Mechanical ventilation in the operating room frequently includes application of positive end expiratory pressure (PEEP). This is done to improve intraoperative oxygen delivery, as well as to improve lung mechanics postoperatively. PEEP increases intrathoracic pressure, decreasing venous return, and potentially raising venous pressure. This raises potential concern that PEEP may increase bleeding, particularly in operations such as sinus surgery that may open venous vascular beds.
Dr. Samuel DeMaria, Department of Anesthesiology, Icahn School of Medicine at Mount Sinai, New York, New York, and colleagues randomized 47 patients to receive either 5 cm H2O of PEEP or zero added PEEP during Functional Endoscopic Sinus Surgery to see whether PEEP influenced intraoperative bleeding. Their findings are published in this month’s issue of Anesthesia & Analgesia in the article “The Influence of Positive End-Expiratory Pressure on Surgical Field Conditions During Functional Endoscopic Sinus Surgery.”

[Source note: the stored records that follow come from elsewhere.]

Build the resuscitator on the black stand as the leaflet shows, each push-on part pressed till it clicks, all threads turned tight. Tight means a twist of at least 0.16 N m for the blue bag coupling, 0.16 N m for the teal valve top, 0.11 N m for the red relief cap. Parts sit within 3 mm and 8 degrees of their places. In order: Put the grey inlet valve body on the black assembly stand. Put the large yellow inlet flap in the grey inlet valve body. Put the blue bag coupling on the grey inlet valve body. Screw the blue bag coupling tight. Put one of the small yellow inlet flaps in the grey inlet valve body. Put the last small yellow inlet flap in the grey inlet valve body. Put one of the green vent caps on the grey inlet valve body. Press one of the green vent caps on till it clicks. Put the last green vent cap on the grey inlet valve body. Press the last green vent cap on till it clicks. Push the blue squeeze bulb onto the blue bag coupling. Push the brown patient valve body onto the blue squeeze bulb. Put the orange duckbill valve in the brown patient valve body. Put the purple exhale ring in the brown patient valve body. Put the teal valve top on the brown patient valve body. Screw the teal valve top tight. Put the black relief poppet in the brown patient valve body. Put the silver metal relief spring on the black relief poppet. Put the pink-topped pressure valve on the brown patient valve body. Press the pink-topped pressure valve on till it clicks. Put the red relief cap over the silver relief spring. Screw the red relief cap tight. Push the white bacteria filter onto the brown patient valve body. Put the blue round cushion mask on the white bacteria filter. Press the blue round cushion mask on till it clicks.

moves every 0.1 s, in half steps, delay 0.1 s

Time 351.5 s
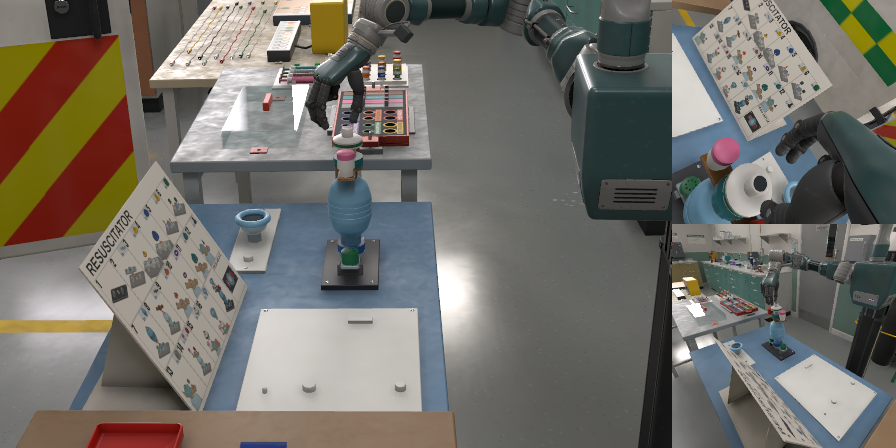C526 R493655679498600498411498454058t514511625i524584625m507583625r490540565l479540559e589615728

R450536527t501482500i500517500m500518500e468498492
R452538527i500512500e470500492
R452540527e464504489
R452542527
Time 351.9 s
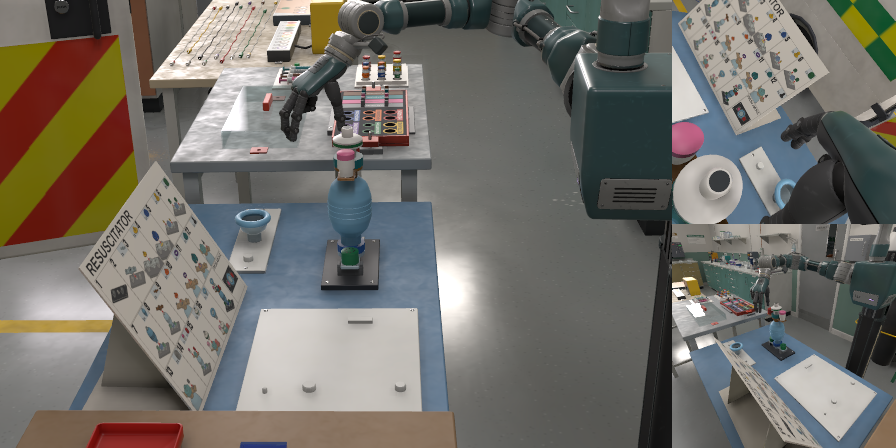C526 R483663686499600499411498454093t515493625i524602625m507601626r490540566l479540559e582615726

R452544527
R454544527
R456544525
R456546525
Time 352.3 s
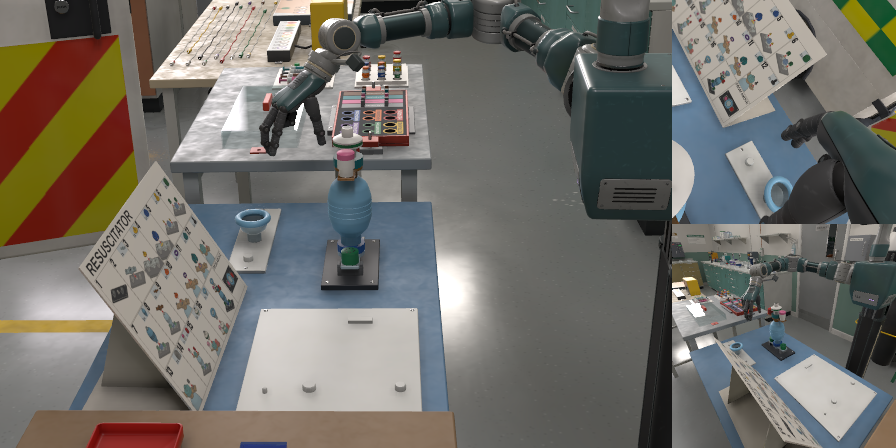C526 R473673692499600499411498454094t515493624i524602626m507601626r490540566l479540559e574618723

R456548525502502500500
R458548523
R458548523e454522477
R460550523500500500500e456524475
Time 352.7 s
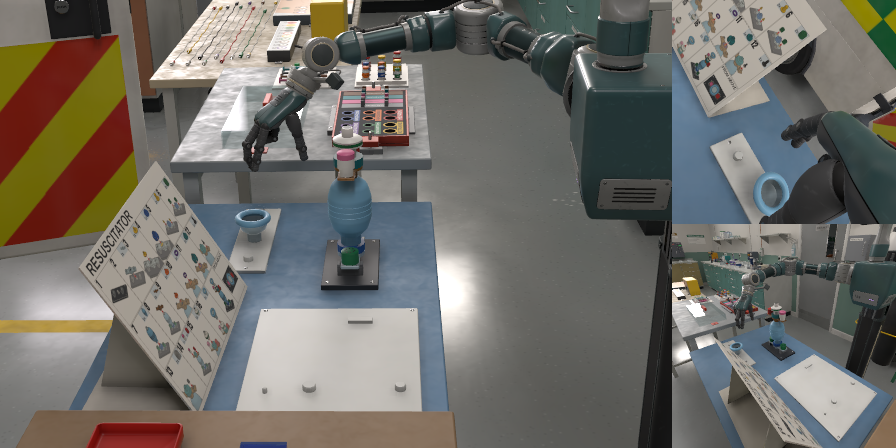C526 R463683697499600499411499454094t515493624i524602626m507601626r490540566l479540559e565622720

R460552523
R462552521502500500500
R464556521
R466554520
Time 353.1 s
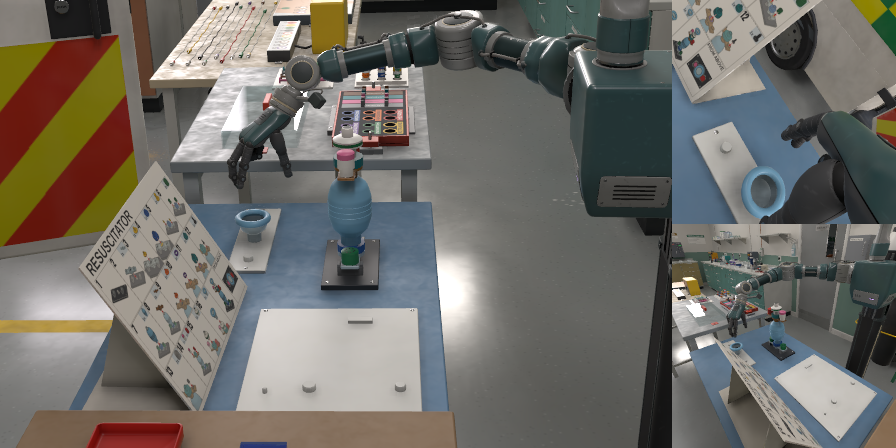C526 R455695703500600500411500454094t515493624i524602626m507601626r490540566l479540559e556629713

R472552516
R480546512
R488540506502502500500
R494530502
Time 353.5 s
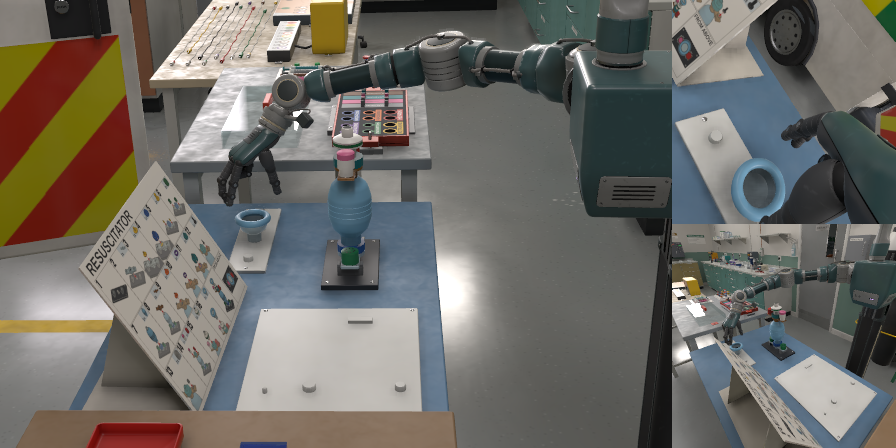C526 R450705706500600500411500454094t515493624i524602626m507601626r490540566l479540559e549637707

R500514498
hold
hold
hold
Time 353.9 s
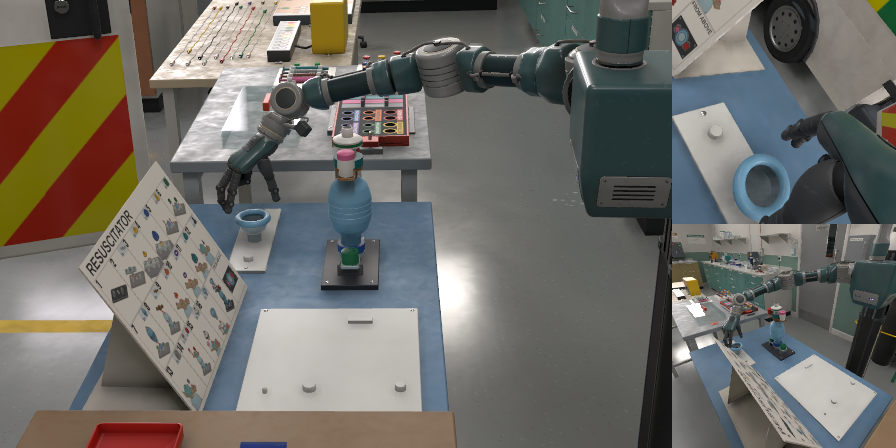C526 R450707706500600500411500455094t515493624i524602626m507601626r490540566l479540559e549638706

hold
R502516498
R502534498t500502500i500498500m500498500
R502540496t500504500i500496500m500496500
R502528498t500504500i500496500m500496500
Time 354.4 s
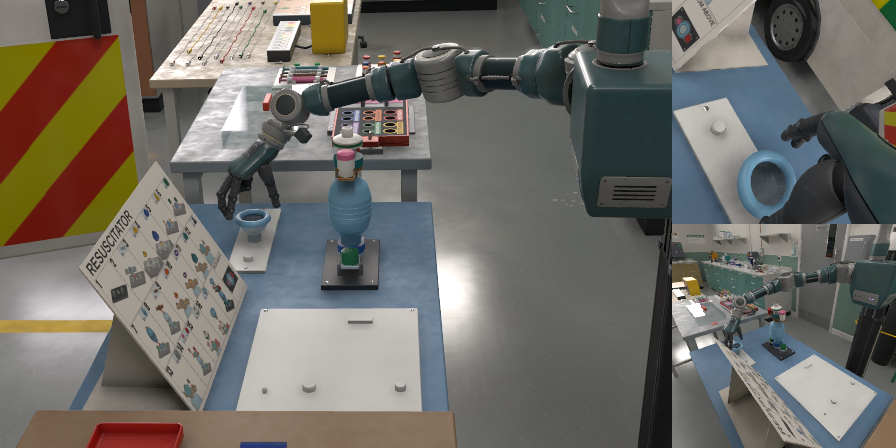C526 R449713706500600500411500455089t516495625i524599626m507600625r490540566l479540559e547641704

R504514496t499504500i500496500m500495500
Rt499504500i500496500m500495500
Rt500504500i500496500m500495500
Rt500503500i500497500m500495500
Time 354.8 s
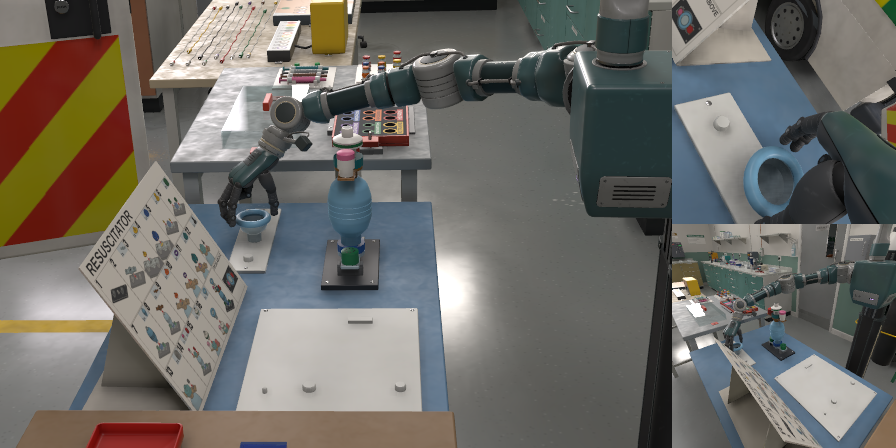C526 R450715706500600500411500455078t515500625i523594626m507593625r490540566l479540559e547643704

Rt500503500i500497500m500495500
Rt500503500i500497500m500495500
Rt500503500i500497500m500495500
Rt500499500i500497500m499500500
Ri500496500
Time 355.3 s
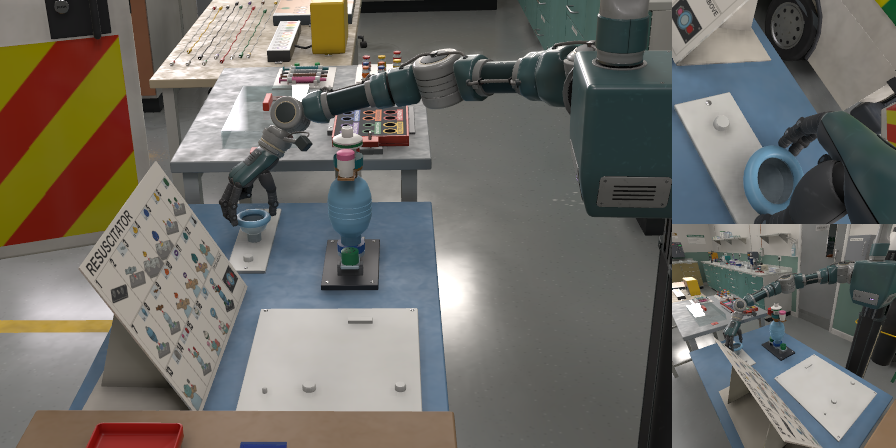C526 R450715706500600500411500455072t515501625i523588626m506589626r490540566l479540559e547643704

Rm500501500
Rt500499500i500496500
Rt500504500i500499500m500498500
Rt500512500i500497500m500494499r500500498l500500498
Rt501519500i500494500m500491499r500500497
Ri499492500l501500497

Bleeding was no different between the study groups. Thus, PEEP per se did not degrade the surgical field through increased blood loss. However, peak inspiratory pressure was directly correlated with increased bleeding and a decreased quality of the surgical field. The punchline is that PEEP can be safely used, but ventilation strategy should minimize peak pressures to create the best possible surgical field. This might include using pressure rather than volume mode, increased I:E ratio (to permit full expansion with less pressure), the use of muscle relaxants, and elevation of the head of the bed.
Patients with a body mass index > 40 kg/m2 were excluded. The authors explain that in these patients “body habitus would be more likely to affect respiratory variables.” Unstated is the possibility that obese patients might require PEEP, and randomizing the obese subjects to the PEEP group might compromise their care.